The Boston Globe warned readers, saying parents of young children should beware. One newspaper refrained from delivering the text of the report, and another even left the text of the report out of its home-delivered papers in case children picked them up.

The Los Angeles Times, on its website, urged "parental guidance for children reading the full report". America Online warns that the report "may be objectionable to some people" and"is not appropriate for children".

But CyberPatrol, published by The Learning Company, decided not to block access or censor the report. "If the U.S. House has determined the American public should have access to this document, it's not up to The Learning Company or CyberPatrol to filter the content of a government report," said spokeswoman Susan Getz.

The angle which many news media tackled - gleefully, it must be said - was how to explain the stories and jokes to children. "Mom, What's Oral Sex?" was the plaintive cry from Newsweek. An apparently thoughtful Associated Press dispatch said: "What about the children? Starr report puts parents in a bind", adding in a subheadline: "Is it smut or a civics lesson?"

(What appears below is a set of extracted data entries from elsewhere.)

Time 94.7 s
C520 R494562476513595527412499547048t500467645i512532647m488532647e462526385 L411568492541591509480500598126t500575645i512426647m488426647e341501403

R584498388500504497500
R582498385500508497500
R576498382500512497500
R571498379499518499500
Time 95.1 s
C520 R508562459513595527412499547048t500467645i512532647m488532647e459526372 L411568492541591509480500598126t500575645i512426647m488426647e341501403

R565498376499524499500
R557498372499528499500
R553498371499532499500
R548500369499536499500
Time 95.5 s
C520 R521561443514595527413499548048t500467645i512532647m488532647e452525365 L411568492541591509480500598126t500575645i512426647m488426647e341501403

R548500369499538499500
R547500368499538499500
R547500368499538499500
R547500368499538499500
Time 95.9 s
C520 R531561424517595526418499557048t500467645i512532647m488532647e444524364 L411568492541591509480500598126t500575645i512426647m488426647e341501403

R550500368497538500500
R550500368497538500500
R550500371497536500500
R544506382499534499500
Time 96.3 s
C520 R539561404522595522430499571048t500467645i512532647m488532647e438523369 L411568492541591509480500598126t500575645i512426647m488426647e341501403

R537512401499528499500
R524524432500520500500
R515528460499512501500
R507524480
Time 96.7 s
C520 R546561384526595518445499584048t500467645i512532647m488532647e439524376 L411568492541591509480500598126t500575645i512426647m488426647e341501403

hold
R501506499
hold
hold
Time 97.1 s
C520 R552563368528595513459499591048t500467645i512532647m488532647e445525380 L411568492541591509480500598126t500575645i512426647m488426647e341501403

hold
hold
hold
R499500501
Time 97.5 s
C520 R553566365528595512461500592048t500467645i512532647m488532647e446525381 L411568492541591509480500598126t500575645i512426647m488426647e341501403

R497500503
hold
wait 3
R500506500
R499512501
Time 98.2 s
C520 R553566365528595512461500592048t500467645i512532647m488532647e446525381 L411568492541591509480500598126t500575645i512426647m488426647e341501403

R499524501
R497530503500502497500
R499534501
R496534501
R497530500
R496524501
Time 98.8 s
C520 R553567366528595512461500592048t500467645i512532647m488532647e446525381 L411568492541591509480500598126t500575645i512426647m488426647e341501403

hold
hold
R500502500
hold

The nature of the Starr report is, to some extent, a vindication of the White House's strategy.

"We had a sense that Starr might feel compelled to put all this sex stuff in, to try to prove that the President lied," an associate of Mr Clinton told the New York Times.

"There was talk that if he did that, we could say that there was nothing to the serious charges, and all this amounts to is a sex report."

Another adviser told the paper: "We knew he'd do this", adding: "He couldn't help himself." In a slightly patronising piece on the front page, the NYT says: "Starr Report Recalls Outlook Of a Preacher in Rural Texas".

The degree of distaste which many have for the details of the affair have not stopped millions from reading every detail, in newspaper reprints or on the Internet.

Most of the big city newspapers have reprinted the report in full, or almost all (Associated Press cut "a word or two" from the most graphic descriptions, said an editor). It cost the Boston Globe about $100,000 to print.

Several publishers have already talked about publishing the report, but Pocket Books seems to be the only one going ahead.

It will have 500,000 copies on bookshelves for $5.99 a copy by tomorrow, and it should be a hot seller at Washington's Dulles and National Airports, to lawyers, politicians and perverts alike.